Давайте прочитаем, какое определение «геноциду» дает УК РФ: «Действия, направленные на полное или частичное уничтожение национальной, этнической, расовой или религиозной группы как таковой путем убийства членов этой группы, причинения тяжкого вреда их здоровью, насильственного воспрепятствования деторождению, принудительной передачи детей, насильственного переселения либо иного создания жизненных условий, рассчитанных на физическое уничтожение членов этой группы».

Что ж, под действия финских оккупантов этот текст подходит — не финно-угорское население четко выделялось и умерщвлялось путем «создания жизненных условий, рассчитанных на физическое уничтожение членов этой группы».

Многие граждане вознегодовали по поводу возбуждения дела — мол, зачем этим заниматься спустя 70 с лишним лет, и т.д. и т.п.

Однако в возбуждении этого дела — довольно большой смысл. Во-первых, следователи смогут дать юридическую оценку действиям финнов в тот период. Исторический и политический анализ документов той ситуации — это хорошо, но нужен и юридический. Во-вторых, в ходе расследования дела могут выясниться имена тех преступников, про которых мы вообще ничего не знаем.
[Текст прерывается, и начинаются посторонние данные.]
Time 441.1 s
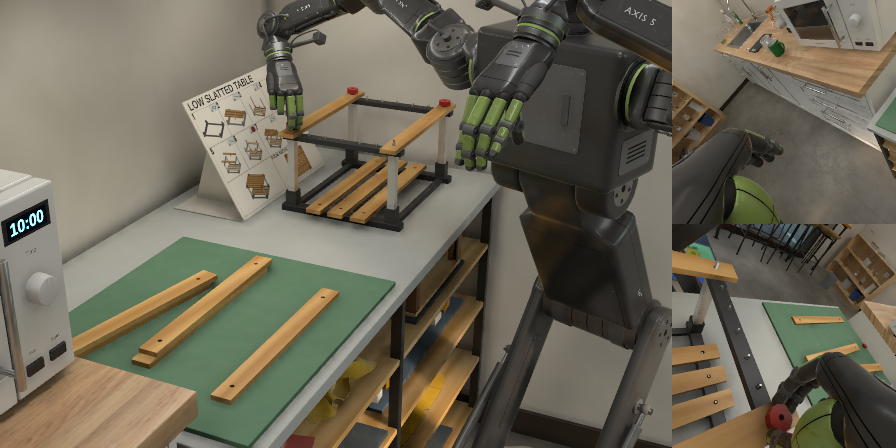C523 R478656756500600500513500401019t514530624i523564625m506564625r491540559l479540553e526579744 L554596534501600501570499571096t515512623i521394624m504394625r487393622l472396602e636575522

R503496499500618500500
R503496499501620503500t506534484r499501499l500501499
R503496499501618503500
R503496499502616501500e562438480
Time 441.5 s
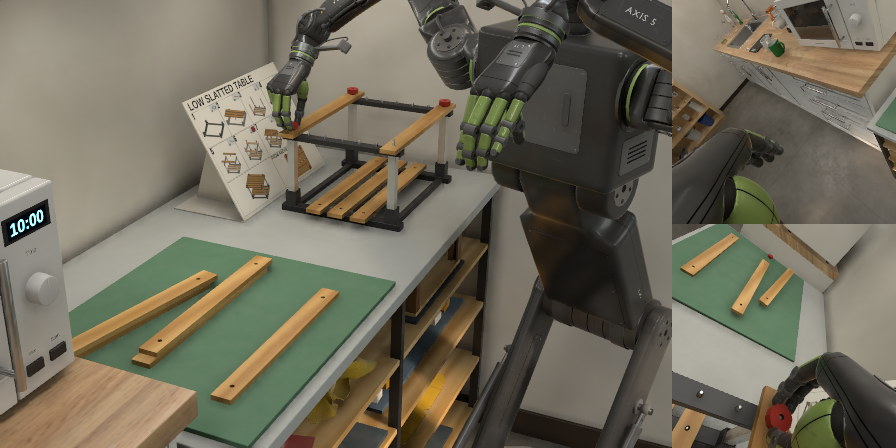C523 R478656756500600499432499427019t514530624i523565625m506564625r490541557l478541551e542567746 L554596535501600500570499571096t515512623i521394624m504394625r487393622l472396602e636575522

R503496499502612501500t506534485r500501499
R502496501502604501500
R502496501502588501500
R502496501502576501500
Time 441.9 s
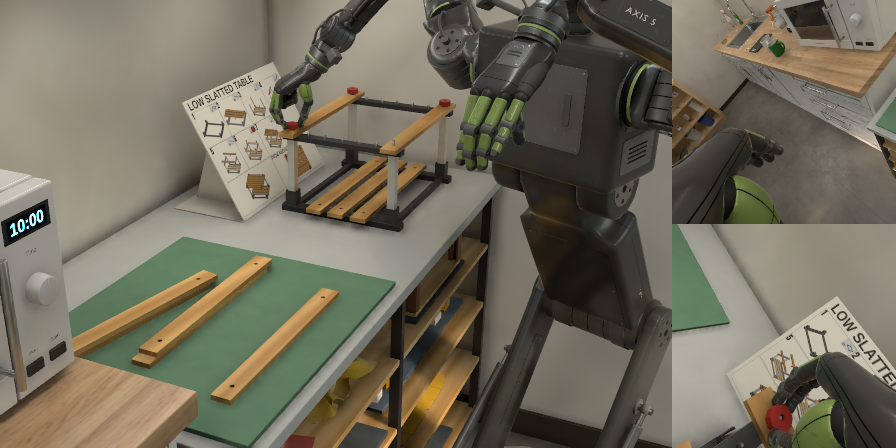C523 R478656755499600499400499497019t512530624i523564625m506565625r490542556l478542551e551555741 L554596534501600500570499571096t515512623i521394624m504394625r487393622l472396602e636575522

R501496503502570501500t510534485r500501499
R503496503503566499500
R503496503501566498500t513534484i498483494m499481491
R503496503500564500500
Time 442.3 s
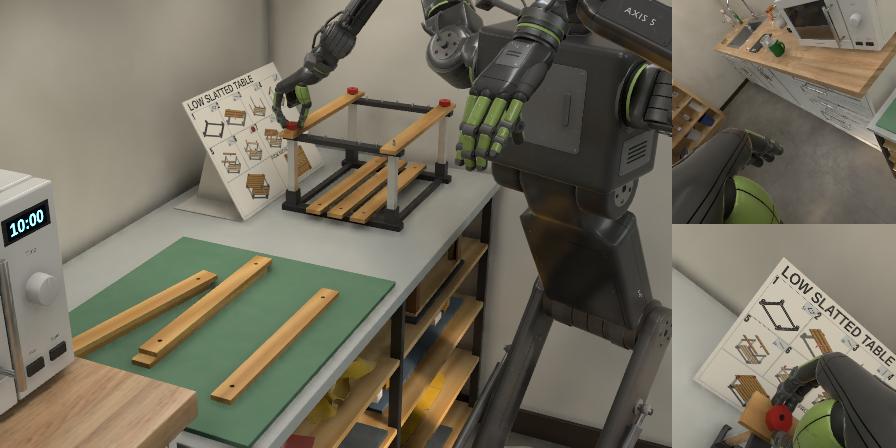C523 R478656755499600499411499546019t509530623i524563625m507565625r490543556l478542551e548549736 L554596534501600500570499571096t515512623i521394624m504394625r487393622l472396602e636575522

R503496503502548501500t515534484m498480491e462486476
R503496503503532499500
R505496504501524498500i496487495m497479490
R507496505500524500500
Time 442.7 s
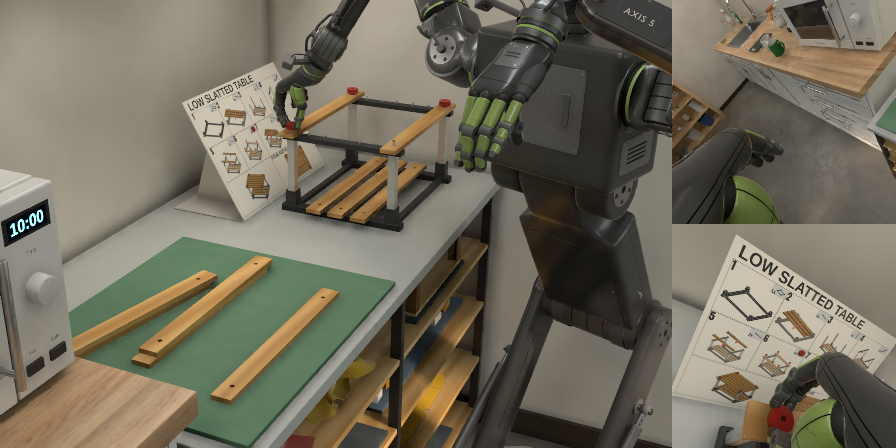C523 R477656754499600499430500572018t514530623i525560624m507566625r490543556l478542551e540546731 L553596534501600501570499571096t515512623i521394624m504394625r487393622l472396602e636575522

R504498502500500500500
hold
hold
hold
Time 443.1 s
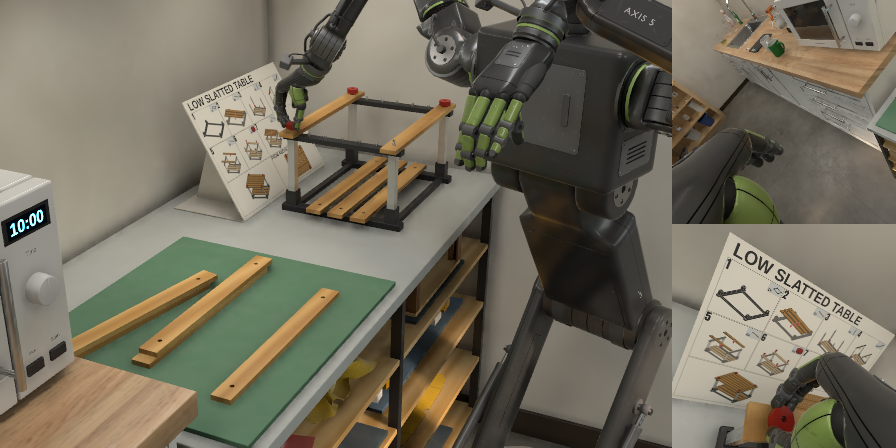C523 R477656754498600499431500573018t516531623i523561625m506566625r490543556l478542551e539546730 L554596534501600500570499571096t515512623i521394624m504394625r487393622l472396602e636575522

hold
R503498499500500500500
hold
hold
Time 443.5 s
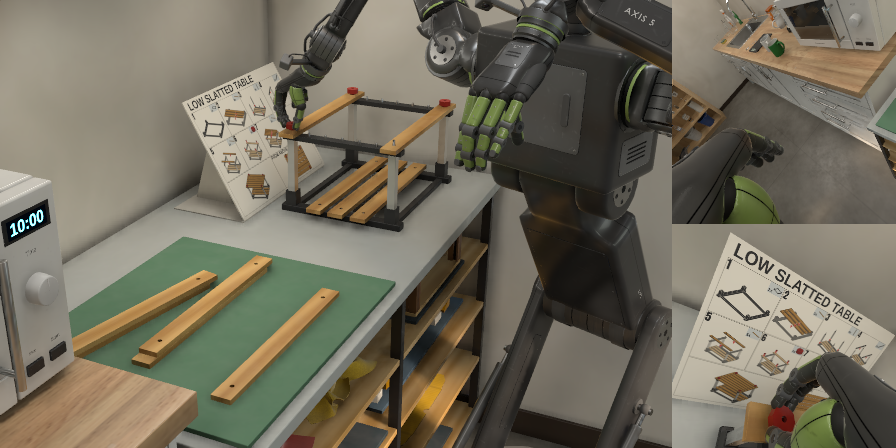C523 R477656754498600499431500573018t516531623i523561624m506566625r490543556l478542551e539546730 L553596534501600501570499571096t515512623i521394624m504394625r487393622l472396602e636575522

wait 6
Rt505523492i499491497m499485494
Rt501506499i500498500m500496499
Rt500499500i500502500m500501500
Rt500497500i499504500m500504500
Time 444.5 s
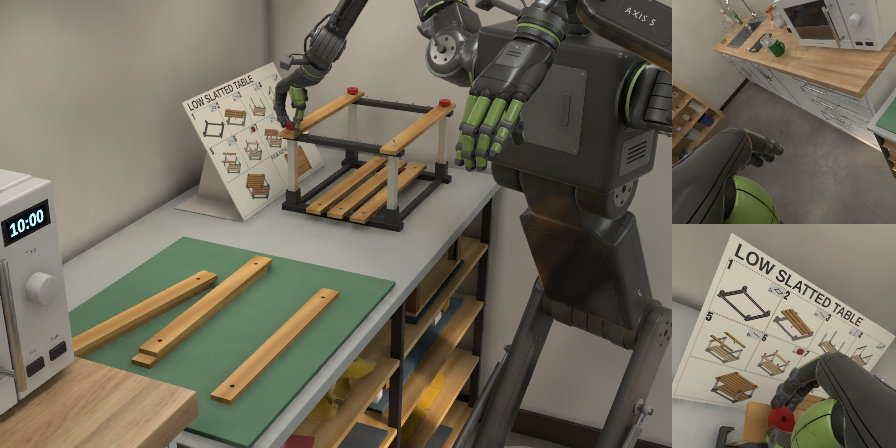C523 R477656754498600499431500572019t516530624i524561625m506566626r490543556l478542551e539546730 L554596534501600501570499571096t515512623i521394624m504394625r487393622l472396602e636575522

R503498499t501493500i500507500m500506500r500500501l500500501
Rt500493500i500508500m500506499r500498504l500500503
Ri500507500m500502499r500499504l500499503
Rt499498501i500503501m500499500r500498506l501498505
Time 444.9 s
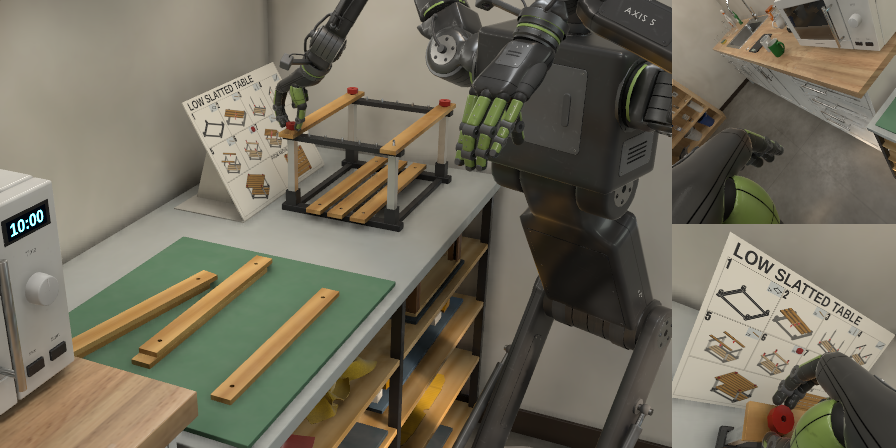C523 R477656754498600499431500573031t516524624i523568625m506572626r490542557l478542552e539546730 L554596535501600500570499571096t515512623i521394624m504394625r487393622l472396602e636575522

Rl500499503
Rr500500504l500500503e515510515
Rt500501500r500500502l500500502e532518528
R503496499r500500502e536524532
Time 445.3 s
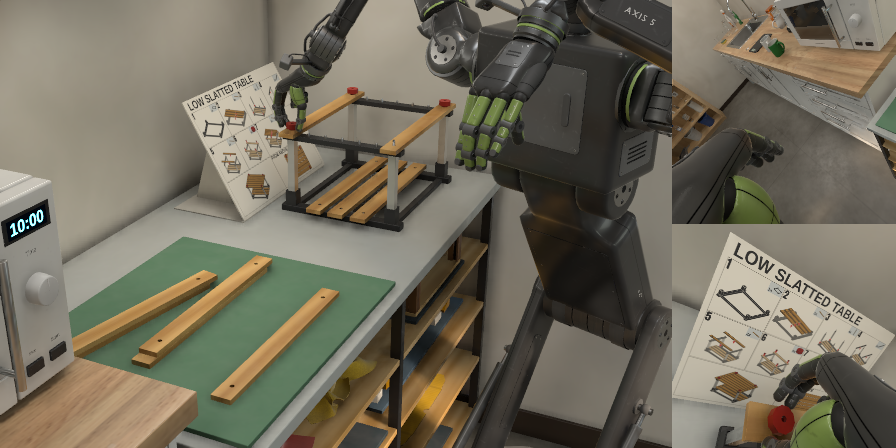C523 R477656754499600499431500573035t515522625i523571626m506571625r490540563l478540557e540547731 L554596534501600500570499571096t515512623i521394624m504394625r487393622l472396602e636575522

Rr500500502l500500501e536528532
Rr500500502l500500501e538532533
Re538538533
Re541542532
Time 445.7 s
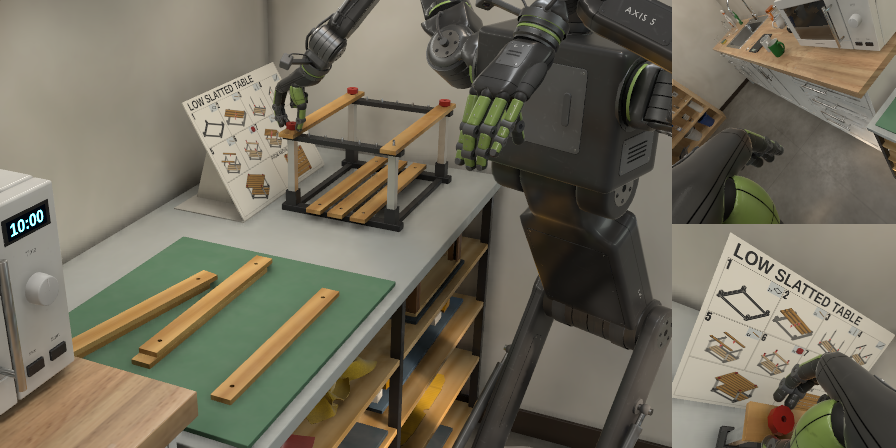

В-третьих, существует немалая вероятность того, что некоторые из военных преступников, которые не понесли после войны никакого наказания, сейчас живы и, следовательно, они тоже должны быть наказаны.

Финны вроде всё это признали, но после заявления СК начался скандал. Финны вцепились в заявление о «газовых камерах и захоронениях живьём» — да, газовых камер у финнов не было, живьём они тоже вряд ли кого-то хоронили, хотя в упомянутой выше книге «Чудовищные злодеяния финско-фашистских захватчиков на территории карело-финской ССР» описаны кошмары почище захоронений заживо. Однако это частности, важна суть — само обвинение по статье «Геноцид» уместно, и состав преступления в действиях финских оккупантов в 1941-1944 гг. есть.

Про Финляндию и советско-финские отношения стали вновь говорить, и это правильно. Это важно не для прошлого, установление истины — залог будущего, потому что есть преступления без срока давности. А от того, насколько хорошо эти преступления будут изучены, и зависит то, будет ли наше будущее мирным или нет.

В заключение отметим весьма характерную особенность исторической памяти.

Руководители постсоветской РФ открывают мемориальные доски Маннергейму и приносят извинения за войну 1939-40 годов, хотя финны их об этом не просили. А в Финляндии до сих пор памятники Маннергейму регулярно обливают красной краской.